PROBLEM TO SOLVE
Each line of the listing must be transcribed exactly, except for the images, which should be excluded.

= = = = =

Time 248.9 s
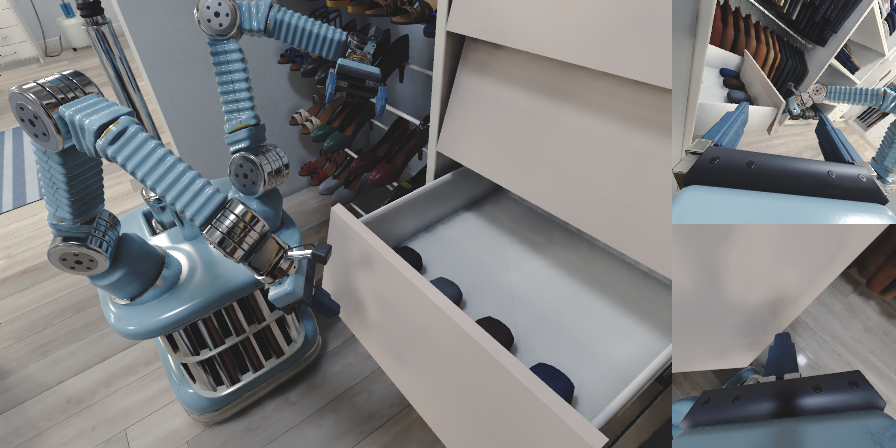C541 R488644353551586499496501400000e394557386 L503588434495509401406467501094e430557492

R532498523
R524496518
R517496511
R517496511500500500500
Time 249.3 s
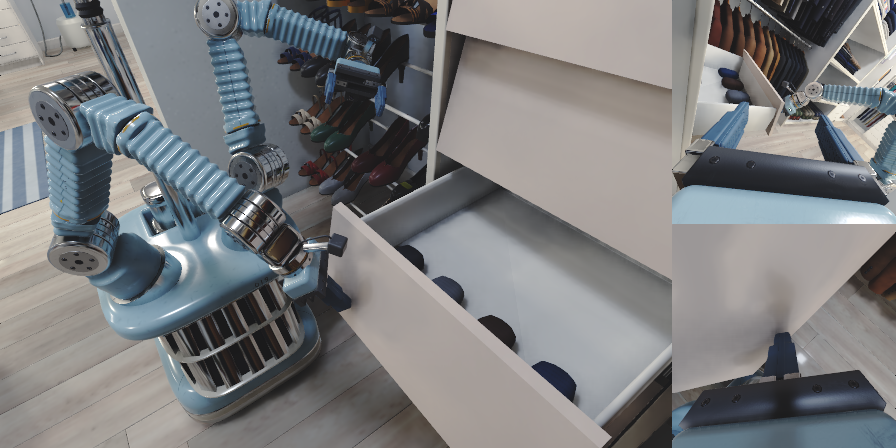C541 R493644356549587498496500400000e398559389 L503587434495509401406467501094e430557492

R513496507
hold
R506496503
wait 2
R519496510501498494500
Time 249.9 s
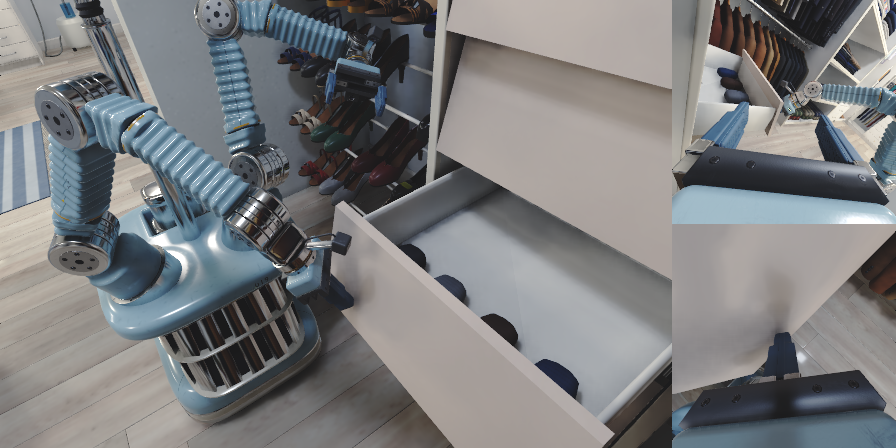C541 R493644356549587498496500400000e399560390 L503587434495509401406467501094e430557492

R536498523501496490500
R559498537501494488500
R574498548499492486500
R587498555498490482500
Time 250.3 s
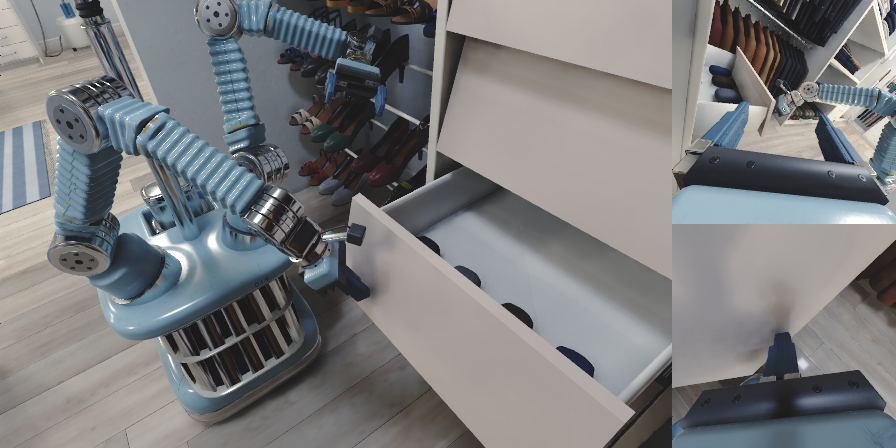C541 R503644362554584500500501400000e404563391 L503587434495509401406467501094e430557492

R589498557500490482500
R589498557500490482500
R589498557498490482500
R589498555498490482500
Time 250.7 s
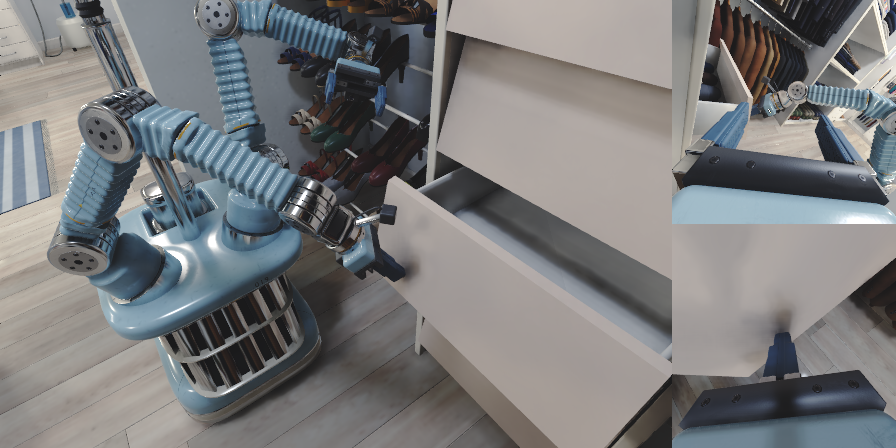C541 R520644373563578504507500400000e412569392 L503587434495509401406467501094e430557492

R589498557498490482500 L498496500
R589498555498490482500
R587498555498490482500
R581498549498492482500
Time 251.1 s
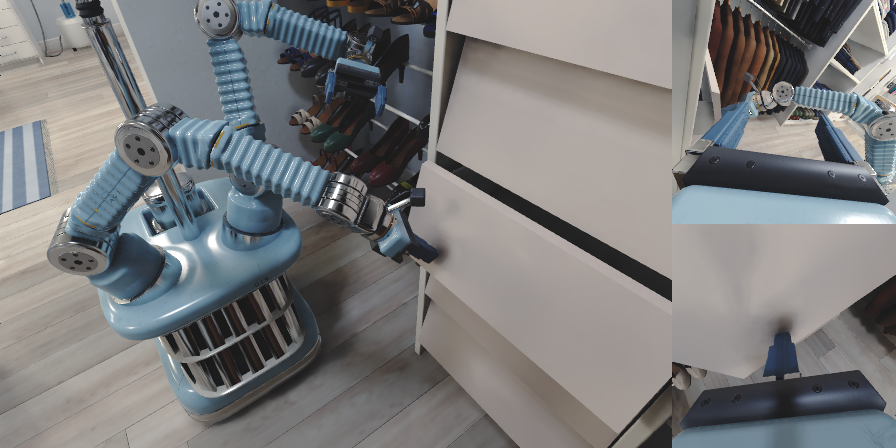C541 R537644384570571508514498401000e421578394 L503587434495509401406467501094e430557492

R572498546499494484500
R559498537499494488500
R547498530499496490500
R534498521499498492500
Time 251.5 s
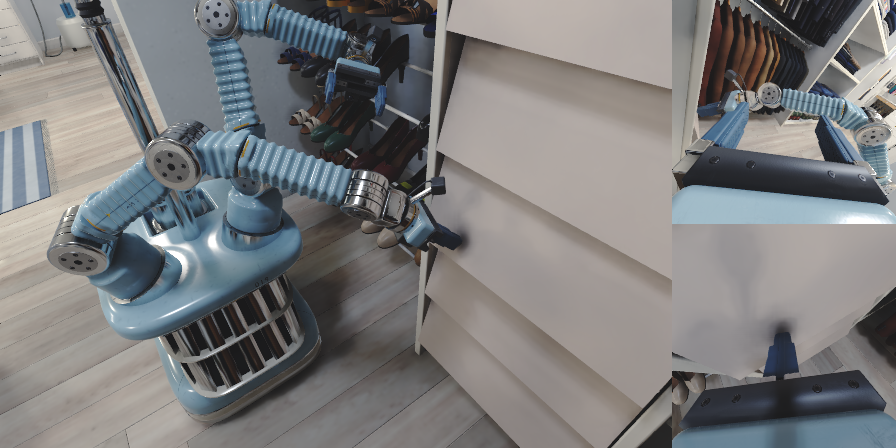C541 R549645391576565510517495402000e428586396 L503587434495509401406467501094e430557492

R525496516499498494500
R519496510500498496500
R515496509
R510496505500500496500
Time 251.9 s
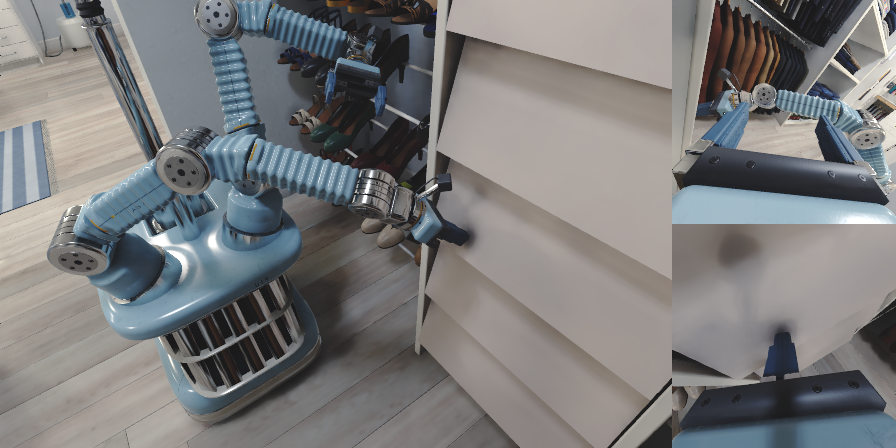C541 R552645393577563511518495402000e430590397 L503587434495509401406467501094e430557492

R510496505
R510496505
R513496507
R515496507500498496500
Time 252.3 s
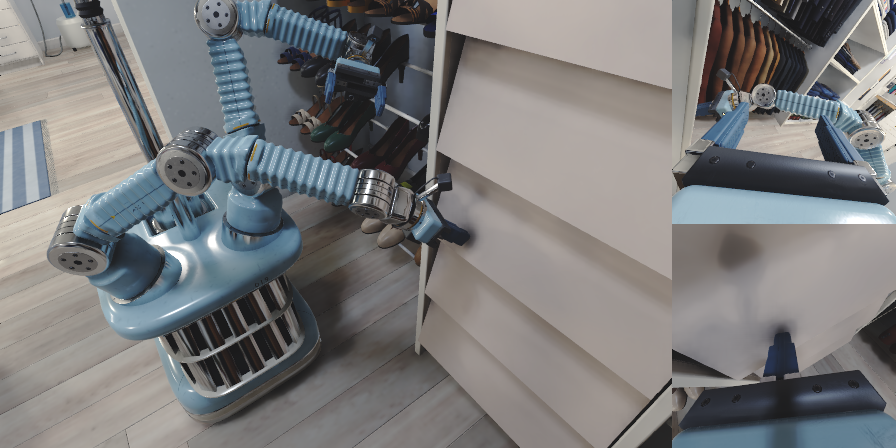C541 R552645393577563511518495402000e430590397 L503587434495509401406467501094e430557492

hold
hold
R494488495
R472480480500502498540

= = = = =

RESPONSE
Time 248.9 s
C541 R488644353551586499496501400000e394557386 L503588434495509401406467501094e430557492

R532498523
R524496518
R517496511
R517496511500500500500
Time 249.3 s
C541 R493644356549587498496500400000e398559389 L503587434495509401406467501094e430557492

R513496507
hold
R506496503
wait 2
R519496510501498494500
Time 249.9 s
C541 R493644356549587498496500400000e399560390 L503587434495509401406467501094e430557492

R536498523501496490500
R559498537501494488500
R574498548499492486500
R587498555498490482500
Time 250.3 s
C541 R503644362554584500500501400000e404563391 L503587434495509401406467501094e430557492

R589498557500490482500
R589498557500490482500
R589498557498490482500
R589498555498490482500
Time 250.7 s
C541 R520644373563578504507500400000e412569392 L503587434495509401406467501094e430557492

R589498557498490482500 L498496500
R589498555498490482500
R587498555498490482500
R581498549498492482500
Time 251.1 s
C541 R537644384570571508514498401000e421578394 L503587434495509401406467501094e430557492

R572498546499494484500
R559498537499494488500
R547498530499496490500
R534498521499498492500
Time 251.5 s
C541 R549645391576565510517495402000e428586396 L503587434495509401406467501094e430557492

R525496516499498494500
R519496510500498496500
R515496509
R510496505500500496500
Time 251.9 s
C541 R552645393577563511518495402000e430590397 L503587434495509401406467501094e430557492

R510496505
R510496505
R513496507
R515496507500498496500
Time 252.3 s
C541 R552645393577563511518495402000e430590397 L503587434495509401406467501094e430557492

hold
hold
R494488495
R472480480500502498540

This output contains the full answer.